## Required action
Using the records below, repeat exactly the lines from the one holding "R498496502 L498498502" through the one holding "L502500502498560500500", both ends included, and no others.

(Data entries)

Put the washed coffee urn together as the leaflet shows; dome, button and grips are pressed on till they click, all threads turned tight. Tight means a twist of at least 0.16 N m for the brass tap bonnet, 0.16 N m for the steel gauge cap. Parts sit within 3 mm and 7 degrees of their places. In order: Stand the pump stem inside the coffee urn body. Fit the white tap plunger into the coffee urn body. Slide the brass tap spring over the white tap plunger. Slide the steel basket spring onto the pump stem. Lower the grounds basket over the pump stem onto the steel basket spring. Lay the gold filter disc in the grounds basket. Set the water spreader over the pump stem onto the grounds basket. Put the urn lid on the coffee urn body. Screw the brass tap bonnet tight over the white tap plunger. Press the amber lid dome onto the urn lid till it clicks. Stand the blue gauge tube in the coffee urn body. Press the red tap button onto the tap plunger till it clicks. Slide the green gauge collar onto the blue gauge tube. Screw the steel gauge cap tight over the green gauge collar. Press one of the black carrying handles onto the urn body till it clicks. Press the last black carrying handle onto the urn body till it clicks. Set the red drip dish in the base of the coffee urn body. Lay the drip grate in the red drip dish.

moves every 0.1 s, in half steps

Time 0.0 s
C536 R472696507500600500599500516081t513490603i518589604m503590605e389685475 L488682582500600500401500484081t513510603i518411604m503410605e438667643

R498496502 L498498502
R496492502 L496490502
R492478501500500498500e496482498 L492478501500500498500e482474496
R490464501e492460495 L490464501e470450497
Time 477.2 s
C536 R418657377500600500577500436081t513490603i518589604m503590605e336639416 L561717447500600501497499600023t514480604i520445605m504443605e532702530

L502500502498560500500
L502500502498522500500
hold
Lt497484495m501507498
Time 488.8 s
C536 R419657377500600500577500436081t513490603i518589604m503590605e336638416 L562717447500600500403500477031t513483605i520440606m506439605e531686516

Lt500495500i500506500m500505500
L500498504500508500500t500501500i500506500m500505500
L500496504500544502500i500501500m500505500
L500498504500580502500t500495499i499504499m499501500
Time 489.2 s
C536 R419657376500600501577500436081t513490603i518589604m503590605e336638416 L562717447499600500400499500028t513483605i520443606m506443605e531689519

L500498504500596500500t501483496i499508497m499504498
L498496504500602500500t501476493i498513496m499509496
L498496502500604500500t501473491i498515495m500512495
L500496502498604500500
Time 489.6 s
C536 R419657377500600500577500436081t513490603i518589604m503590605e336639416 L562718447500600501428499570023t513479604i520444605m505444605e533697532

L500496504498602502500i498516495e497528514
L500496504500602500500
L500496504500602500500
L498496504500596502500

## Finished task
R498496502 L498498502
R496492502 L496490502
R492478501500500498500e496482498 L492478501500500498500e482474496
R490464501e492460495 L490464501e470450497
Time 477.2 s
C536 R418657377500600500577500436081t513490603i518589604m503590605e336639416 L561717447500600501497499600023t514480604i520445605m504443605e532702530

L502500502498560500500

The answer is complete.